Ill-Posedness and Noise
Now we see why ill-posed problems are so dangerous. The
pseudoinverse
reconstructs the model as a sum over singular directions,
\hat m = \sum_i \frac{u_i^{\mathsf T} d}{\sigma_i}\,v_i.
Split the data into truth plus noise, d = d_{\text{true}} + e. The truth
term is fine. But the noise contributes \sum_i (u_i^{\mathsf T}e)/\sigma_i\,v_i,
and for the small singular values that 1/\sigma_i is enormous. A whisper
of noise along a weak direction becomes a roar in the reconstruction.

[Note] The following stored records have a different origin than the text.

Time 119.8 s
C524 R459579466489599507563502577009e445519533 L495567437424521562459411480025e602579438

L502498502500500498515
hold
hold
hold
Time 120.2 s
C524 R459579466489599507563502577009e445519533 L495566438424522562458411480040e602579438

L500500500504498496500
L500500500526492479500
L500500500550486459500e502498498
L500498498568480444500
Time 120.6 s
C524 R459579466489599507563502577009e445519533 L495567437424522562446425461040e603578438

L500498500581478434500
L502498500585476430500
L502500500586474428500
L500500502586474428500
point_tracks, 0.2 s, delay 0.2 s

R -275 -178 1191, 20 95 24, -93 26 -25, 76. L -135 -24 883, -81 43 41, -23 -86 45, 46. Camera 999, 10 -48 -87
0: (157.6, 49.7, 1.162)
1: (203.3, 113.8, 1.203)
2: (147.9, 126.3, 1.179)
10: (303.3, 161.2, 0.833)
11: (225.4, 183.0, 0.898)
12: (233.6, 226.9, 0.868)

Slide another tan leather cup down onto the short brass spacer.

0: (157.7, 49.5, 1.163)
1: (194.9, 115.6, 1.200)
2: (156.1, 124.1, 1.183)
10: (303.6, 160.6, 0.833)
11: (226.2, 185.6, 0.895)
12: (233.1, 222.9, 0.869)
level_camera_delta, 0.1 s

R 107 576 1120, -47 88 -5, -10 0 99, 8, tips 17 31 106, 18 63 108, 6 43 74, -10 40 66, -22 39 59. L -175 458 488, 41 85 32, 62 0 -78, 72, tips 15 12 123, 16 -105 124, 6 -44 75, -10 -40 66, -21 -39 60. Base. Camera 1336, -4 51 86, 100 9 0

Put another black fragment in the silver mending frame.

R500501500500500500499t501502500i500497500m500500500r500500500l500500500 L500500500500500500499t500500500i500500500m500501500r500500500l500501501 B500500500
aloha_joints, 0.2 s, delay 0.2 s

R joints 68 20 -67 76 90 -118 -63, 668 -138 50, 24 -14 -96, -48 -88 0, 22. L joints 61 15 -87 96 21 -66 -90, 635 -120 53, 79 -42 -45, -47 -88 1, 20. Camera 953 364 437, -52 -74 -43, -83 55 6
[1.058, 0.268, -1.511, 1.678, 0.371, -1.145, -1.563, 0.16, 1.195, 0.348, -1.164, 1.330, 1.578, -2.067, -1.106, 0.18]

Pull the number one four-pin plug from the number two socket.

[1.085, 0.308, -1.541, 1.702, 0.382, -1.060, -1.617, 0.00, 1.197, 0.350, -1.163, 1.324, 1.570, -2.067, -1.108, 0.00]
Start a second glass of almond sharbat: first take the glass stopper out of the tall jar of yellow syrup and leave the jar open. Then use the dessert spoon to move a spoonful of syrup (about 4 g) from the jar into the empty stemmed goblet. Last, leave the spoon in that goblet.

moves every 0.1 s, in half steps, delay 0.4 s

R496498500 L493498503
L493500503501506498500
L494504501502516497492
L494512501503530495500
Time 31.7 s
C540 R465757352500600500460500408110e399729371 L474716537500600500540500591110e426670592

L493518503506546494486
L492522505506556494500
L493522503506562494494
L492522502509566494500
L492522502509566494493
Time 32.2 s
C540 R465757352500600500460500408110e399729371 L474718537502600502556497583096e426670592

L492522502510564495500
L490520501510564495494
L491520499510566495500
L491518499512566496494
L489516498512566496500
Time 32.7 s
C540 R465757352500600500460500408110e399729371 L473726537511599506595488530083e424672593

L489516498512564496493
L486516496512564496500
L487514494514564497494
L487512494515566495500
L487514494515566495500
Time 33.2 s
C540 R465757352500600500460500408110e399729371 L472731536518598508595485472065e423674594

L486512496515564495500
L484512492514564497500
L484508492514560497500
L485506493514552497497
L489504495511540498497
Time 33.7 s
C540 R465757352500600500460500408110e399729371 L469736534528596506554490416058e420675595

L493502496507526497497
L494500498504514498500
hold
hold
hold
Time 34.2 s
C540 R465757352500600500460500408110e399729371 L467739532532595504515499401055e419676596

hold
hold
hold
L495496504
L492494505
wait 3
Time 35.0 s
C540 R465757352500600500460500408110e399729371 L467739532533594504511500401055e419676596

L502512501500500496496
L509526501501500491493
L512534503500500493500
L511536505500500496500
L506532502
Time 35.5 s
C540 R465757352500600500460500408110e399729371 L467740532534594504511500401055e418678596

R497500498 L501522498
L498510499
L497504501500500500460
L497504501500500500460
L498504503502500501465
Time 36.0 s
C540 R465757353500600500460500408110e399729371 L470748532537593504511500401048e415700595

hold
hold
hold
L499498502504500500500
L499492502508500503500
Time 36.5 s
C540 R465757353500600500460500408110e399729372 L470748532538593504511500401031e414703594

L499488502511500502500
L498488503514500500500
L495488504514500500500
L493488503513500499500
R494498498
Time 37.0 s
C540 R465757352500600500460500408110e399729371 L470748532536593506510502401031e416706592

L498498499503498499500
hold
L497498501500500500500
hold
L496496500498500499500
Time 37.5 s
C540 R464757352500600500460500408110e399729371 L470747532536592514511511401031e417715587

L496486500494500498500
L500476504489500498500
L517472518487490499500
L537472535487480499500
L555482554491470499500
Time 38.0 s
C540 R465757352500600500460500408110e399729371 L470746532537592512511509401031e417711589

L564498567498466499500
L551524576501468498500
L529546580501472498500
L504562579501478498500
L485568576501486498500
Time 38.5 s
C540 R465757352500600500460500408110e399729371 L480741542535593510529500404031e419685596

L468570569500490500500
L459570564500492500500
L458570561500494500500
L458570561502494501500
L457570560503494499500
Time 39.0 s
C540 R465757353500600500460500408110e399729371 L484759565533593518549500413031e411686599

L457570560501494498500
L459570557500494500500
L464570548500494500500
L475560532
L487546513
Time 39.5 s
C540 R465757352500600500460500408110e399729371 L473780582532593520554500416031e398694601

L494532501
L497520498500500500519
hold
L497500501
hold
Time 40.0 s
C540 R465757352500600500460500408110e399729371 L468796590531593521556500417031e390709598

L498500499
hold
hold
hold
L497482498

The high-index catastrophe
Forward operators that smooth (blurring, integration, diffusion) have singular values that
decay — the high-index directions are the fine details, and the operator barely
records them. Inverting multiplies each by 1/\sigma_i, so the
finest-detail components are amplified the most. The naïve reconstruction is dominated by violently
amplified high-frequency noise — wild oscillations that swamp the true signal.
This is the same pathology as the
backward heat equation:
undoing smoothing amplifies exactly what smoothing suppressed. The cure is to stop trusting
the smallest singular values — which is what regularization does.
Watch the reconstruction explode
The faint curve is the true solution's coefficients (decaying, well-behaved). The bold curve is
the naïve reconstruction (c_i + e)/\sigma_i with singular values
\sigma_i that decay. With the noise slider at zero they agree; add even a
little noise and the high-index tail erupts — the smallest \sigma_i
amplify it beyond all reason.
- The noise contributes \sum_i (u_i^{\mathsf T}e)/\sigma_i\,v_i to the reconstruction.
- Smoothing operators have decaying \sigma_i, so high-index (fine-detail) noise is amplified most.
- Naïve inversion is dominated by amplified noise — hence the need to suppress small-\sigma terms.